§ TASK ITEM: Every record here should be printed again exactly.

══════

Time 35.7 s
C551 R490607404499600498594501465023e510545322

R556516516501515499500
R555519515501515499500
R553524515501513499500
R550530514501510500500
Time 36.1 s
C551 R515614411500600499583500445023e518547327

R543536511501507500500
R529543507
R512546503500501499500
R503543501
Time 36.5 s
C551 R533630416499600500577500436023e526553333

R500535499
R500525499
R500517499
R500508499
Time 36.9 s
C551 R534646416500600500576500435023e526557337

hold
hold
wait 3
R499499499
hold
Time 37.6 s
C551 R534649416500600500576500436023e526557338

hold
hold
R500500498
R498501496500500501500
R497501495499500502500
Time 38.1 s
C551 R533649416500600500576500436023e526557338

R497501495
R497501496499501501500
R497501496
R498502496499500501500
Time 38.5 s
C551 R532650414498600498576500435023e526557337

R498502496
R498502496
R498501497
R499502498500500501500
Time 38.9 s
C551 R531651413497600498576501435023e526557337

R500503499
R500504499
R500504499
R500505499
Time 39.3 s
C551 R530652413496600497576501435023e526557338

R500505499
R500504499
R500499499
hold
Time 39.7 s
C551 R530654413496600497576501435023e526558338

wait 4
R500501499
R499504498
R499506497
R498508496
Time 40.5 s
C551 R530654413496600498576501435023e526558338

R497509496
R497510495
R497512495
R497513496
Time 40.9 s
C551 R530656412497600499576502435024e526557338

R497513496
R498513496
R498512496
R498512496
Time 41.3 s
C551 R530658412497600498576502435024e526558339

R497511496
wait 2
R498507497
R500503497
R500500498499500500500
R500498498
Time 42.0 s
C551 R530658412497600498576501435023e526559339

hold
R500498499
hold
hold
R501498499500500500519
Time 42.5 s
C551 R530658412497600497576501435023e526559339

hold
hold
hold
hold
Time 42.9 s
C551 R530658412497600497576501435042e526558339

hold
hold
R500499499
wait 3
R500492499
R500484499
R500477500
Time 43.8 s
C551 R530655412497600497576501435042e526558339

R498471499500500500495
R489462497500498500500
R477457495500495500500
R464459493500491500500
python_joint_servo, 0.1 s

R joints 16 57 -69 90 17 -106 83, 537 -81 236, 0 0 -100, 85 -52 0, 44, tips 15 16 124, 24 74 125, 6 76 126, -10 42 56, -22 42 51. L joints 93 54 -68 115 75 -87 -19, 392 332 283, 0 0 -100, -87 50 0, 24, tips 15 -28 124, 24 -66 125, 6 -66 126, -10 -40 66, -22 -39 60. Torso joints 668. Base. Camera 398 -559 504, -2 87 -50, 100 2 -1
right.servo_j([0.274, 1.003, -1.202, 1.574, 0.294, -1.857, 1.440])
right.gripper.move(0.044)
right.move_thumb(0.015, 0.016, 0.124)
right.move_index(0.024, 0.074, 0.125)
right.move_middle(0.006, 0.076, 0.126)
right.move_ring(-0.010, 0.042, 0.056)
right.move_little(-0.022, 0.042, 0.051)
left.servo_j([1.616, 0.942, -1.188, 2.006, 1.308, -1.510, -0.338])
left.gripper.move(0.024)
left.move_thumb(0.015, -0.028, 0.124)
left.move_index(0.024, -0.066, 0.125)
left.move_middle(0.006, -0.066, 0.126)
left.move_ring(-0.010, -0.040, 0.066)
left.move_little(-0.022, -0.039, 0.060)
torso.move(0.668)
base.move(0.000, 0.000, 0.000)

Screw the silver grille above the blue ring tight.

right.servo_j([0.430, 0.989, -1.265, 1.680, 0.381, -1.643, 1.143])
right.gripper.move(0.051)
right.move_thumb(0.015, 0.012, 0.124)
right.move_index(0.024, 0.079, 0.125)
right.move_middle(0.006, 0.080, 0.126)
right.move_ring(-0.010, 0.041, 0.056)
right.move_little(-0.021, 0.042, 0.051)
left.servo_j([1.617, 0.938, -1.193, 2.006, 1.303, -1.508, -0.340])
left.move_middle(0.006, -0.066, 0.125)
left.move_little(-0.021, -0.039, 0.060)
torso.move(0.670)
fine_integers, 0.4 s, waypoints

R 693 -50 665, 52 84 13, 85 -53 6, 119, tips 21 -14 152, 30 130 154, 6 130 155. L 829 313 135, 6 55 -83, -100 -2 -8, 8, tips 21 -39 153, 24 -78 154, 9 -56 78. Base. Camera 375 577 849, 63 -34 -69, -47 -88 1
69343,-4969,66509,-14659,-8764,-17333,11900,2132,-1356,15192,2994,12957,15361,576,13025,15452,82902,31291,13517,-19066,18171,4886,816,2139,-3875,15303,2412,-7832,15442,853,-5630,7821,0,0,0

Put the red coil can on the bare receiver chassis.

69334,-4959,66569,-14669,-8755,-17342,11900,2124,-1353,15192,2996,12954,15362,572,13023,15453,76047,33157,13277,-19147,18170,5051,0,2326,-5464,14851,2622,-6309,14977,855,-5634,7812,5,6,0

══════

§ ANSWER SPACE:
Time 35.7 s
C551 R490607404499600498594501465023e510545322

R556516516501515499500
R555519515501515499500
R553524515501513499500
R550530514501510500500
Time 36.1 s
C551 R515614411500600499583500445023e518547327

R543536511501507500500
R529543507
R512546503500501499500
R503543501
Time 36.5 s
C551 R533630416499600500577500436023e526553333

R500535499
R500525499
R500517499
R500508499
Time 36.9 s
C551 R534646416500600500576500435023e526557337

hold
hold
wait 3
R499499499
hold
Time 37.6 s
C551 R534649416500600500576500436023e526557338

hold
hold
R500500498
R498501496500500501500
R497501495499500502500
Time 38.1 s
C551 R533649416500600500576500436023e526557338

R497501495
R497501496499501501500
R497501496
R498502496499500501500
Time 38.5 s
C551 R532650414498600498576500435023e526557337

R498502496
R498502496
R498501497
R499502498500500501500
Time 38.9 s
C551 R531651413497600498576501435023e526557337

R500503499
R500504499
R500504499
R500505499
Time 39.3 s
C551 R530652413496600497576501435023e526557338

R500505499
R500504499
R500499499
hold
Time 39.7 s
C551 R530654413496600497576501435023e526558338

wait 4
R500501499
R499504498
R499506497
R498508496
Time 40.5 s
C551 R530654413496600498576501435023e526558338

R497509496
R497510495
R497512495
R497513496
Time 40.9 s
C551 R530656412497600499576502435024e526557338

R497513496
R498513496
R498512496
R498512496
Time 41.3 s
C551 R530658412497600498576502435024e526558339

R497511496
wait 2
R498507497
R500503497
R500500498499500500500
R500498498
Time 42.0 s
C551 R530658412497600498576501435023e526559339

hold
R500498499
hold
hold
R501498499500500500519
Time 42.5 s
C551 R530658412497600497576501435023e526559339

hold
hold
hold
hold
Time 42.9 s
C551 R530658412497600497576501435042e526558339

hold
hold
R500499499
wait 3
R500492499
R500484499
R500477500
Time 43.8 s
C551 R530655412497600497576501435042e526558339

R498471499500500500495
R489462497500498500500
R477457495500495500500
R464459493500491500500
python_joint_servo, 0.1 s

R joints 16 57 -69 90 17 -106 83, 537 -81 236, 0 0 -100, 85 -52 0, 44, tips 15 16 124, 24 74 125, 6 76 126, -10 42 56, -22 42 51. L joints 93 54 -68 115 75 -87 -19, 392 332 283, 0 0 -100, -87 50 0, 24, tips 15 -28 124, 24 -66 125, 6 -66 126, -10 -40 66, -22 -39 60. Torso joints 668. Base. Camera 398 -559 504, -2 87 -50, 100 2 -1
right.servo_j([0.274, 1.003, -1.202, 1.574, 0.294, -1.857, 1.440])
right.gripper.move(0.044)
right.move_thumb(0.015, 0.016, 0.124)
right.move_index(0.024, 0.074, 0.125)
right.move_middle(0.006, 0.076, 0.126)
right.move_ring(-0.010, 0.042, 0.056)
right.move_little(-0.022, 0.042, 0.051)
left.servo_j([1.616, 0.942, -1.188, 2.006, 1.308, -1.510, -0.338])
left.gripper.move(0.024)
left.move_thumb(0.015, -0.028, 0.124)
left.move_index(0.024, -0.066, 0.125)
left.move_middle(0.006, -0.066, 0.126)
left.move_ring(-0.010, -0.040, 0.066)
left.move_little(-0.022, -0.039, 0.060)
torso.move(0.668)
base.move(0.000, 0.000, 0.000)

Screw the silver grille above the blue ring tight.

right.servo_j([0.430, 0.989, -1.265, 1.680, 0.381, -1.643, 1.143])
right.gripper.move(0.051)
right.move_thumb(0.015, 0.012, 0.124)
right.move_index(0.024, 0.079, 0.125)
right.move_middle(0.006, 0.080, 0.126)
right.move_ring(-0.010, 0.041, 0.056)
right.move_little(-0.021, 0.042, 0.051)
left.servo_j([1.617, 0.938, -1.193, 2.006, 1.303, -1.508, -0.340])
left.move_middle(0.006, -0.066, 0.125)
left.move_little(-0.021, -0.039, 0.060)
torso.move(0.670)
fine_integers, 0.4 s, waypoints

R 693 -50 665, 52 84 13, 85 -53 6, 119, tips 21 -14 152, 30 130 154, 6 130 155. L 829 313 135, 6 55 -83, -100 -2 -8, 8, tips 21 -39 153, 24 -78 154, 9 -56 78. Base. Camera 375 577 849, 63 -34 -69, -47 -88 1
69343,-4969,66509,-14659,-8764,-17333,11900,2132,-1356,15192,2994,12957,15361,576,13025,15452,82902,31291,13517,-19066,18171,4886,816,2139,-3875,15303,2412,-7832,15442,853,-5630,7821,0,0,0

Put the red coil can on the bare receiver chassis.

69334,-4959,66569,-14669,-8755,-17342,11900,2124,-1353,15192,2996,12954,15362,572,13023,15453,76047,33157,13277,-19147,18170,5051,0,2326,-5464,14851,2622,-6309,14977,855,-5634,7812,5,6,0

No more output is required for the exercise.